U2
“ACHTUNG BABY” ISLAND
Que fait-on après avoir vendu plus de 10 millions de disques dans le monde et fait la couverture de Time Magazine ? Eh bien, étrangement, on retourne à l’école. En 1987, installés sur le trône de groupe n° 1 au monde, Bono, The Edge, Adam et Larry se sont regardés, incrédules, et ils ont rigolé. Tout ça était ridicule : à part Bowie, Lou Reed, Iggy et leur mentor Brian Eno, ils ne connaissaient que dalle, ou presque, aux sources de la musique qui les avait faits rois.

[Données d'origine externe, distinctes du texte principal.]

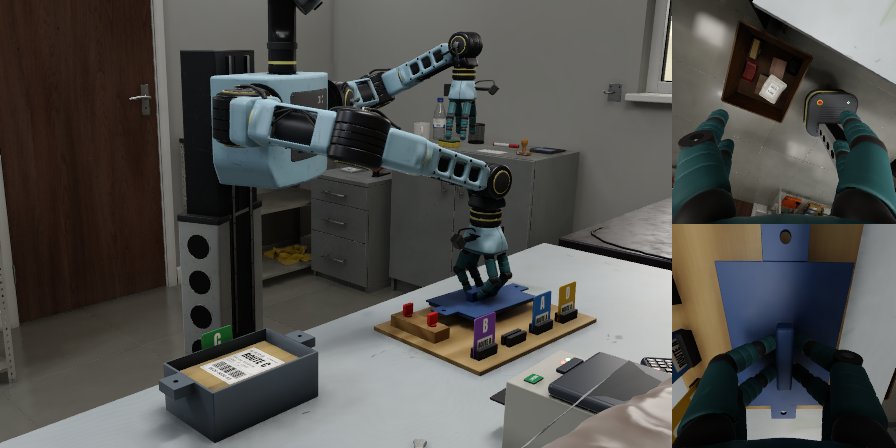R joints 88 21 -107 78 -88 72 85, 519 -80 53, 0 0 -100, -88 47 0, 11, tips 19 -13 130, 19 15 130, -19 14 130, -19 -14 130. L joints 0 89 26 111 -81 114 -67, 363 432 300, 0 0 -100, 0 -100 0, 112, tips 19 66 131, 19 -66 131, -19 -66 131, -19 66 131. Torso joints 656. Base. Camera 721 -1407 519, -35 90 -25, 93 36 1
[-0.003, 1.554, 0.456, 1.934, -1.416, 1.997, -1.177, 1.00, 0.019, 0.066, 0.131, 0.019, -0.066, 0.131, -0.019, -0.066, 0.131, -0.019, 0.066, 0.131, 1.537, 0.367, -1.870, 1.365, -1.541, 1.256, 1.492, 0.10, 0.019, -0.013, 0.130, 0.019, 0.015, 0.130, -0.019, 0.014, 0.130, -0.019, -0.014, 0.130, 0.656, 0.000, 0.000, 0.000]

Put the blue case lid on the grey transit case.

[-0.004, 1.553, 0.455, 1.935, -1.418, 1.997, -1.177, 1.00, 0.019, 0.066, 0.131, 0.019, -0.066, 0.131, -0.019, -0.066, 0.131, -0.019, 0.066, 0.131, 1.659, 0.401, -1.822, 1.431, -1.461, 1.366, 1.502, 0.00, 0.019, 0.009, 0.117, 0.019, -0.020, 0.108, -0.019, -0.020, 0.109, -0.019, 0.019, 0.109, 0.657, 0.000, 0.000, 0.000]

Il y eut d’abord un pèlerinage aux sources, des studios Sun à Memphis en passant par Johnny Cash et BB King. De cette initiation tâtonnante naquirent un documentaire et un disque inégal : “Rattle And Hum”. Mais cet apprentissage eut un autre fruit, bien plus précieux : le désir intrépide de tout mettre par terre et de tout réinventer. Après tout, pourquoi un chevelu à guitare sèche portant un gilet à même la peau était-il censé être plus authentique qu’un groupe d’electro-pop ? C’était devenu un cliché débile, il fallait l’abattre. Alors, cap sur Berlin, avec Eno, là où celui-ci, une quinzaine d’années auparavant, avait greffé aux chansons d’Iggy Pop et David Bowie les climats glaçants, électroniques et industriels, de Kraftwerk. Bono allait déformer sa voix au Vocoder, The Edge parfois lâcher la guitare pour les claviers et, pendant l’enregistrement, le groupe être plusieurs fois au bord d’exploser en vol. Le résultat ? Sans doute le seul album de U2 qu’on puisse écouter de bout en bout en y découvrant, à chaque fois, quelque chose de neuf. Tout y est : le groove néo-psychédélique des Stone Roses et des Happy Mondays, le staccato hypnotique d’Eno avec les Talking Heads, l’art enfin maîtrisé d’écrire des chansons et aussi les racines du groupe, le glam-rock de Roxy Music et les intonations lascives de Lou Reed. Dans “Even Better Than The Real Thing”, ou le tube “Mysterious Ways”, Bono n’est plus innocent : il est veule, lascif, érotique. Il y a quelque chose de pourri dans son coeur et c’est magnifique. Jack White ne s’y est pas trompé en reprenant — magnifiquement — ce cantique déchiré qu’est “Love Is Blindness”, où The Edge livre un de ses plus beaux soli, cassant même une corde à la fin. En somme, un miracle.